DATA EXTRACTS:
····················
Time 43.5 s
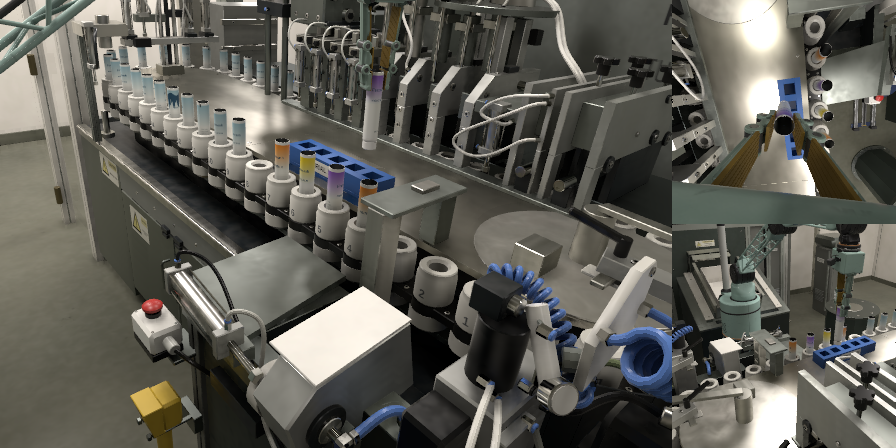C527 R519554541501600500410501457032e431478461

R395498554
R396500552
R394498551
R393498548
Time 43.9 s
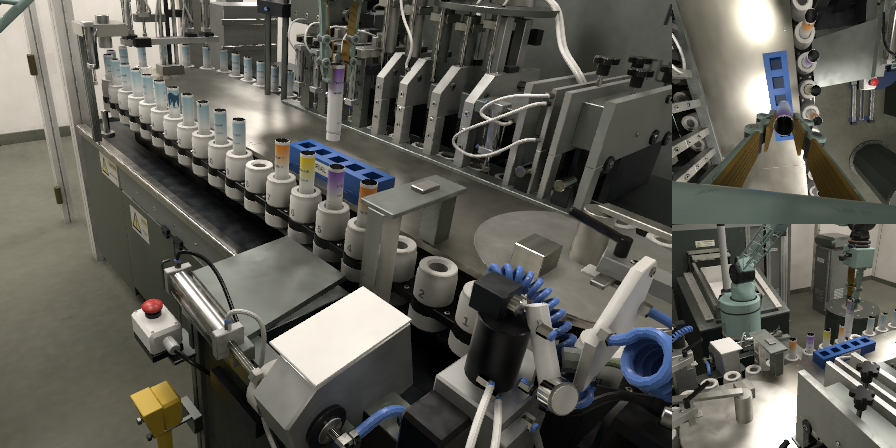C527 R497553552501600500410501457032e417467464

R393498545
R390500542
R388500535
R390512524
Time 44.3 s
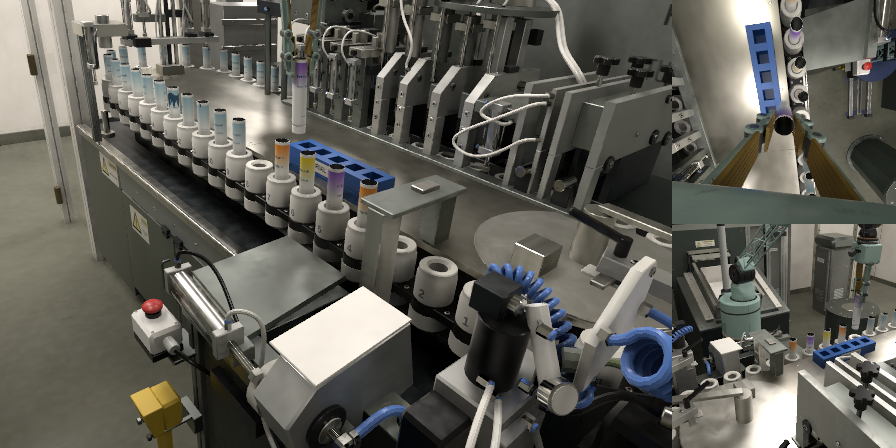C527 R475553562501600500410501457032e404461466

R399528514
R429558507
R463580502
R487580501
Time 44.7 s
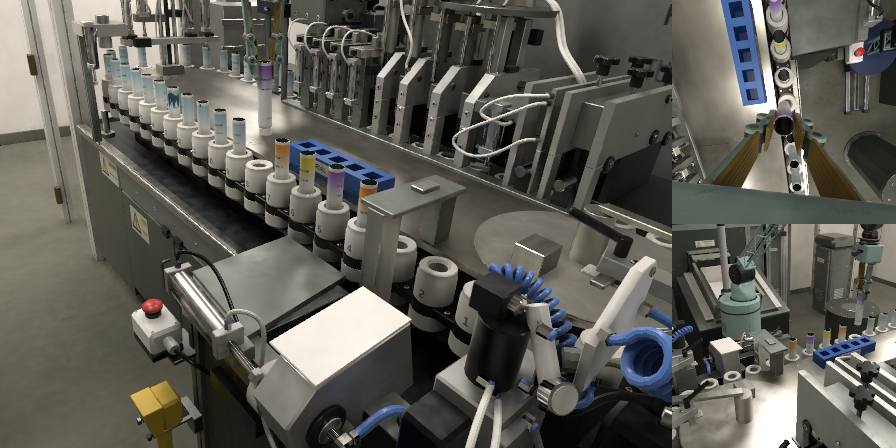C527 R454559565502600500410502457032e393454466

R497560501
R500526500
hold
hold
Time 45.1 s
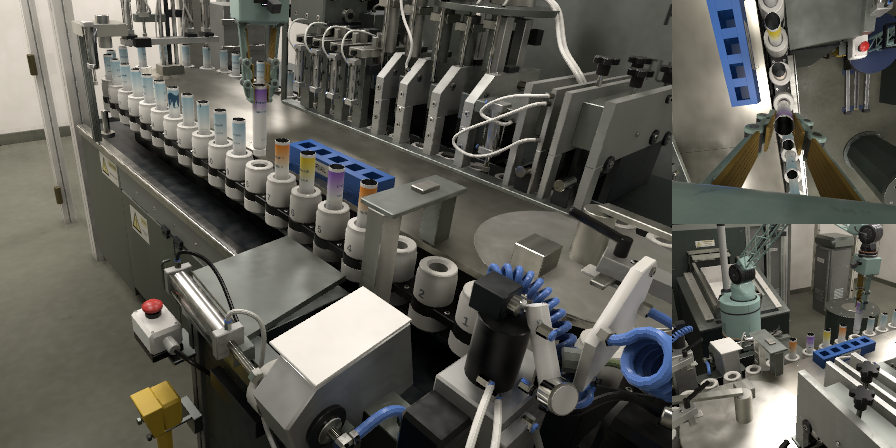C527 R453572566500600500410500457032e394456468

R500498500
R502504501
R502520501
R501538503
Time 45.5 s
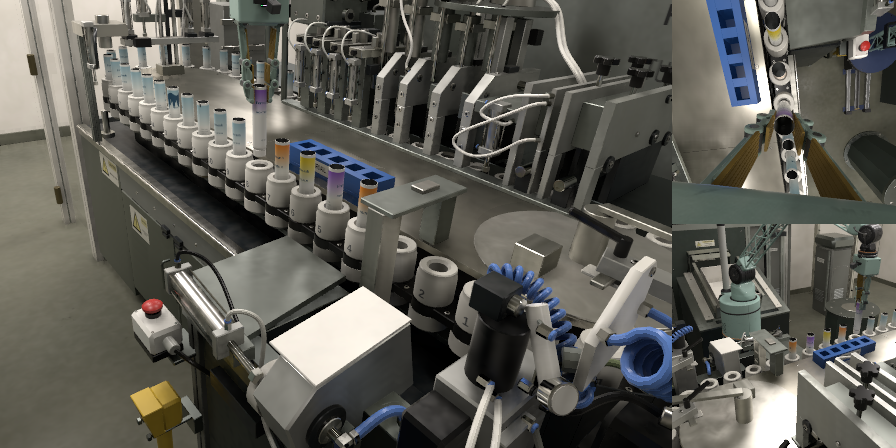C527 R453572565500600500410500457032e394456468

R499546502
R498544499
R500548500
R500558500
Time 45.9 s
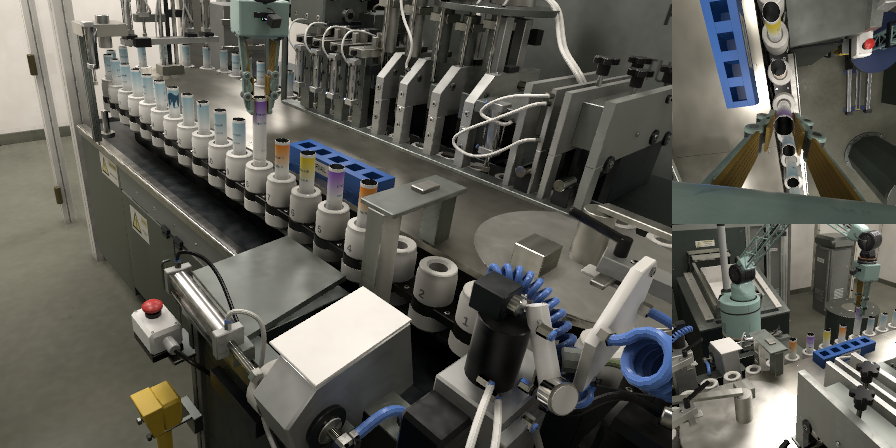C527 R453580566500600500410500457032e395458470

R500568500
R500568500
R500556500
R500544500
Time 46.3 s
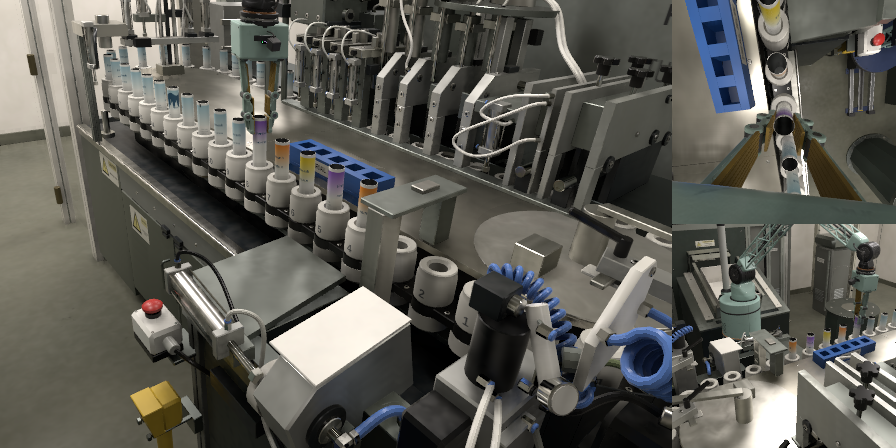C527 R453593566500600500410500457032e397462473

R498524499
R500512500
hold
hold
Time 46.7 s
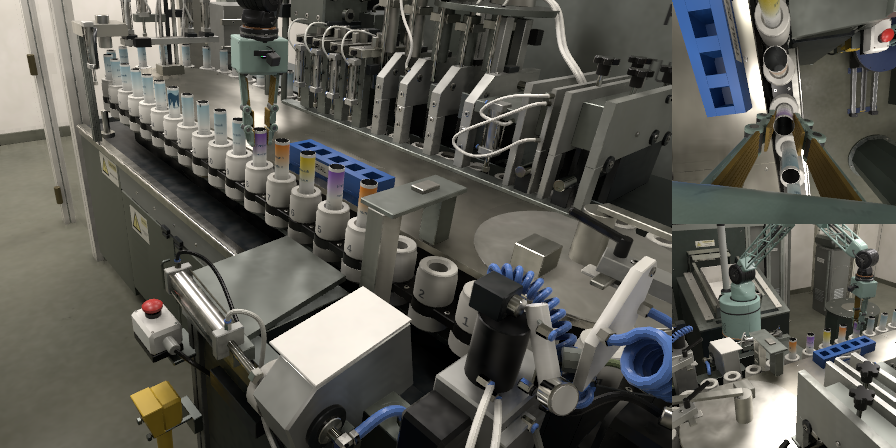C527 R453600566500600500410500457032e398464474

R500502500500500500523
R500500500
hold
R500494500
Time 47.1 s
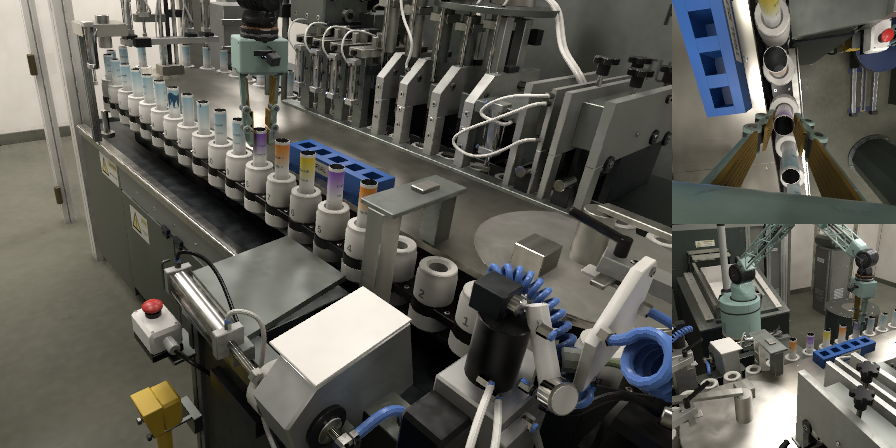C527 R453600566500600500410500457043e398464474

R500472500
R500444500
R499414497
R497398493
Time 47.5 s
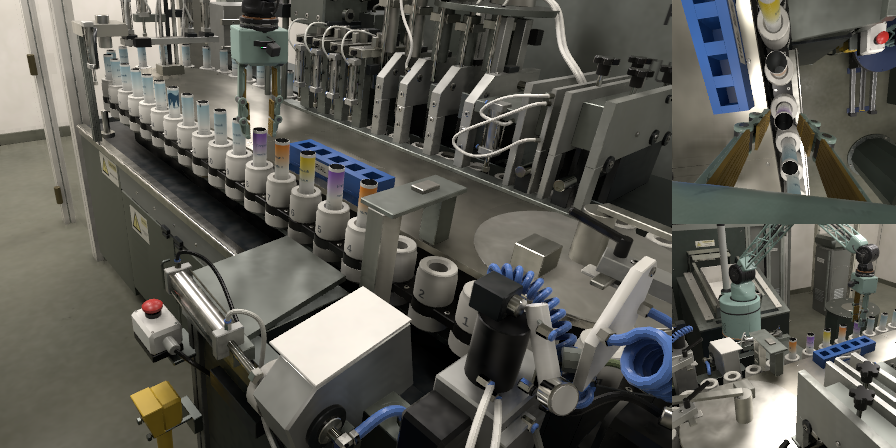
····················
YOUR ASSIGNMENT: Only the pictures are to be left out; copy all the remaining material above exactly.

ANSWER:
Time 43.5 s
C527 R519554541501600500410501457032e431478461

R395498554
R396500552
R394498551
R393498548
Time 43.9 s
C527 R497553552501600500410501457032e417467464

R393498545
R390500542
R388500535
R390512524
Time 44.3 s
C527 R475553562501600500410501457032e404461466

R399528514
R429558507
R463580502
R487580501
Time 44.7 s
C527 R454559565502600500410502457032e393454466

R497560501
R500526500
hold
hold
Time 45.1 s
C527 R453572566500600500410500457032e394456468

R500498500
R502504501
R502520501
R501538503
Time 45.5 s
C527 R453572565500600500410500457032e394456468

R499546502
R498544499
R500548500
R500558500
Time 45.9 s
C527 R453580566500600500410500457032e395458470

R500568500
R500568500
R500556500
R500544500
Time 46.3 s
C527 R453593566500600500410500457032e397462473

R498524499
R500512500
hold
hold
Time 46.7 s
C527 R453600566500600500410500457032e398464474

R500502500500500500523
R500500500
hold
R500494500
Time 47.1 s
C527 R453600566500600500410500457043e398464474

R500472500
R500444500
R499414497
R497398493
Time 47.5 s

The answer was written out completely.